Outrossim, o mesmo Colegiado frisou que a indenização jamais teria o condão de curar a relação das partes, mas apenas de piorá-la, posto que imporia mais uma barreira na reconciliação entre genitor e filho ao impor uma punição aquele.

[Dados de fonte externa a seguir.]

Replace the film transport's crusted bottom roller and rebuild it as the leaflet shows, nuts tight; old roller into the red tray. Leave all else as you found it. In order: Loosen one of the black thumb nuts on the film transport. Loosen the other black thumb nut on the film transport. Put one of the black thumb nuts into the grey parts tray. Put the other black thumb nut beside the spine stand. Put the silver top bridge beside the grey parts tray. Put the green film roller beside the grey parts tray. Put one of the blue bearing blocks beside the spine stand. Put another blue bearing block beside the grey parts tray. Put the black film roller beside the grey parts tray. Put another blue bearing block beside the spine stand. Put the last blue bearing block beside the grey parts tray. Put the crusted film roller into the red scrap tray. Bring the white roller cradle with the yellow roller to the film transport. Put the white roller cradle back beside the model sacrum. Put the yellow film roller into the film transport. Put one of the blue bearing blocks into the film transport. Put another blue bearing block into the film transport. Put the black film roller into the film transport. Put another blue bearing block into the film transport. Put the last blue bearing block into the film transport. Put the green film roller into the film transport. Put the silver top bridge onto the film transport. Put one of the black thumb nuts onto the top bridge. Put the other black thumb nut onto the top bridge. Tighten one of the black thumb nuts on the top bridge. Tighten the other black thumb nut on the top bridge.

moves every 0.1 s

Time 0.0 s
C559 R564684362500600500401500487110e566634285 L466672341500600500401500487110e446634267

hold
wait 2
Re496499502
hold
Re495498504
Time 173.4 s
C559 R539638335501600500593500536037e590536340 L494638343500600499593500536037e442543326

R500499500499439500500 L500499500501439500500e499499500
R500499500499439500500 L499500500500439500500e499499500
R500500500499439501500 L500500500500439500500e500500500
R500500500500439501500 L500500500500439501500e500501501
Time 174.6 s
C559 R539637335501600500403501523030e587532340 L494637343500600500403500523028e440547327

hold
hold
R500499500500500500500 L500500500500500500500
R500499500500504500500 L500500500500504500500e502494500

APELAÇÃO CÍVEL. AÇÃO DE INDENIZAÇÃO POR DANOS MORAIS. ABANDONO AFETIVO. AUTORA QUE ALEGA TER SIDO NEGLIGENCIADA DURANTE TODA SUA VIDA PELO GENITOR, COM O QUAL NÃO TERIA MANTIDO NENHUMA CONVIVÊNCIA. IMPROCEDÊNCIA NA ORIGEM. INSURGÊNCIA DA VENCIDA. ALEGAÇÃO DE QUE, EM HIPÓTESES COMO A PRESENTE, O DANO SERIA IN RE IPSA. TESE ABSOLUTAMENTE EQUIVOCADA. DEVER REPARATÓRIO QUE SÓ COMPORTA RECONHECIMENTO SE DEMONSTRADO A CONTENTO O ILÍCITO. ART. 186 DO CÓDIGO CIVIL. PRECEDENTES E DOUTRINA. DISTANCIAMENTO QUE, POR SI SÓ, NÃO CONFIGURA ABANDONO AFETIVO. HIPÓTESE DISTINGUIDA PELA AUSÊNCIA DE PROVA DO ABALO ANÍMICO. REPERCUSSÃO NEGATIVA DA FALTA DO PAI QUE, AO QUE SOBRESSAI DOS AUTOS, NÃO ATINGIU PATAMAR SIGNIFICATIVO A PONTO DE AUTORIZAR A REPARAÇÃO PECUNIÁRIA. SENTENÇA MANTIDA. RECURSO CONHECIDO E DESPROVIDO.
[…] Com efeito, a pretendida compensação pecuniária não restitui as coisas ao statu quo ante, já que não restauraria o sentimento não vivenciado, além do que, um pai condenado a indenizar o filho, por não lhe ter atendido as necessidades de afeto, encontra a barreira do litígio ao tentar (re)construir um bom relacionamento. Ademais, a possibilidade de compensação por danos morais, em razão do abandono psicológico exige a demonstração do ilícito civil, cujas especificidades ultrapassem, sobremaneira, o mero dissabor” (AgInt no Agravo em Recurso Especial n. 492.243/SP, rel. Min. Marco Buzzi, j. 5-6-2018)

(Apelação Cível nº 0000014-80.2013.8.24.0067, TJ/SC, j. 18/06/2019, Relator Desembargador Marcus Bittencourt)

Verifica-se, assim, que a jurisprudência não encontrou pacificidade acerca do tema, sendo imperiosa a análise do caso concreto para verificação da viabilidade do pedido.